His unusual garb drew laughs and jabs. Normans were rare enough that far south, and usually trouveurs would ape their southern counterparts, whose poetry was seen as more refined. But tonight that garb was all the better.
“A sonnet” he announced. He knew lieder and lais, flemish ballads and oc stanzas, and a few breton songs although the later were no longer fashionable or even prudent. But of all forms he preferred the sonnet.
En revenant à son repaire
Un lion brave et fort de jadis
Vit son enfant mort. Je le dis,
Il rugit son courroux de père.
"J'ignore, quoi que je le flaire
Qui scella le sort de mon fils
Mais quiconque en tira profits
Est digne objet de ma colère"
Un autre entend ce qu'il subit,
Déplore son malheur subit
Et n'en conçoit pas douleur moindre.
"À bon droit", Dit, furieux et fier,
Le père "C'est à toi de craindre
Et ne savoir à qui te fier" [1][2]
At first the nobles had made fun of his accent and the unusual, northern form of sonnet he was using. But by the time he was done there were no more laughs, no more talk, not so much as a straight look toward him. Apparently they had gotten the point.
The mourning duke of Burgundy had grown livid and was staring at his emperor. Three years before Maurice had sung at the wedding of his elder daughter with the Crown Prince of the Normans, a superb match even for as rich a family as the Bourgogne. The emperor had been noticeably absent but few people had thought that he would act on this displeasure, until now. Maybe he should have slipped in a verse of two about the what parts the stone had crushed, or about the cries, or all the blood. But the sonnet, as far as he could tell, was pretty clear already.
“An interesting piece” the emperor slowly said, his face an expressionless mask. “I suppose you have already been paid for it. Have you not?”
“Yes, your grace.” Maurice answered, although he had spent the last of it on a whores and wine the night before.
“Have you ever seen a real lion, sonneeter?”

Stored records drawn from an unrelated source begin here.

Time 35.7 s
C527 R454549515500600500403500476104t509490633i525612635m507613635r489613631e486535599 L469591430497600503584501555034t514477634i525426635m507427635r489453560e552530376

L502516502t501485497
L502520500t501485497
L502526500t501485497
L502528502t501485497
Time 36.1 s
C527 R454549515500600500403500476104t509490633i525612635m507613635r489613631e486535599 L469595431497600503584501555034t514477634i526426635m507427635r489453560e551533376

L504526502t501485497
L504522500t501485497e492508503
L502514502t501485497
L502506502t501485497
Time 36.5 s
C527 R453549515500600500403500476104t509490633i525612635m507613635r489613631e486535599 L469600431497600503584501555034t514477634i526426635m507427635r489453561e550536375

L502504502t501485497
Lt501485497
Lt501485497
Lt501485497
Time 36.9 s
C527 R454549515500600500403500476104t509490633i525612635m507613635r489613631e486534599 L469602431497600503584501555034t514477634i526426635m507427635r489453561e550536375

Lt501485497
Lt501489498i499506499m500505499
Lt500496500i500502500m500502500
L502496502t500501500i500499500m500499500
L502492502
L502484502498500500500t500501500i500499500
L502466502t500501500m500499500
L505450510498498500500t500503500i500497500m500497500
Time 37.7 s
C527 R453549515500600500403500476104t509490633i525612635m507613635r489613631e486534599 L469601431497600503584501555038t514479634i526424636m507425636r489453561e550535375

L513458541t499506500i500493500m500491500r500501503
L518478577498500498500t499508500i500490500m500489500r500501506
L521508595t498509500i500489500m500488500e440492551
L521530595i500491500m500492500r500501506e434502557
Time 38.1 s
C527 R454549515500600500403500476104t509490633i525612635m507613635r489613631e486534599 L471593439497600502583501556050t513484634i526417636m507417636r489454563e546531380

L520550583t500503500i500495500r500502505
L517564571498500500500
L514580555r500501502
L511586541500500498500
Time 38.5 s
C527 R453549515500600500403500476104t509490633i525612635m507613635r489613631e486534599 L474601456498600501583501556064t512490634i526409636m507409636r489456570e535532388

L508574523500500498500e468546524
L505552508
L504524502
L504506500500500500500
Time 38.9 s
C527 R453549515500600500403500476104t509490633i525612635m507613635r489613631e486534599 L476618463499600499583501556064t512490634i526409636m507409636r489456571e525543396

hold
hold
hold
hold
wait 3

Lions? The poet blemished.
“A stuffed one. In Arras.” With insight he would later thought that it would have been a smarter answer to answer that he was seeing one at the moment.
“Not a real one, then? Neither has your patron, it seems. Well, ride back to him, with a message. Lions -the live ones- do not step on other lion’s territory. A model he would be wise to ponder.”
The emperor snapped his fingers.
“That will be all.”
Maurice sighed of relief as they ushered him out.
[1]I won't go in detail over the particularities of the French sonnet (Google can explain it better than me). Note, however, that all masculine rimes in this particular one are so-called (and in modern French, faulty) Norman rimes: they end in a consonne that is pronounced in one term ("fils", pronounced "fee-ss") and not in the other ("profits", pronounced "pro-fee").
A (very) rough translation would be :
Coming back to his lair
A strong and bold lion from yore
Found his cub dead. So I say,
He roared his father's wrath.
"I don't know (although I have strong suspicions)
Who was responsible for my son's fate
But whoever profited from it
Is a worthy object of my anger"
An other one hears what happens to him,
Laments his sudden misfortune
And grieves no less [than him] over it.
"Rightly so", the father, furious and proud,
Says "It's your turn to fear
And be wary of everybody".
[2]the attentive reader will notice that, at this point, only two sovereigns in Europe have lions in their arms : Leon and Burgundy.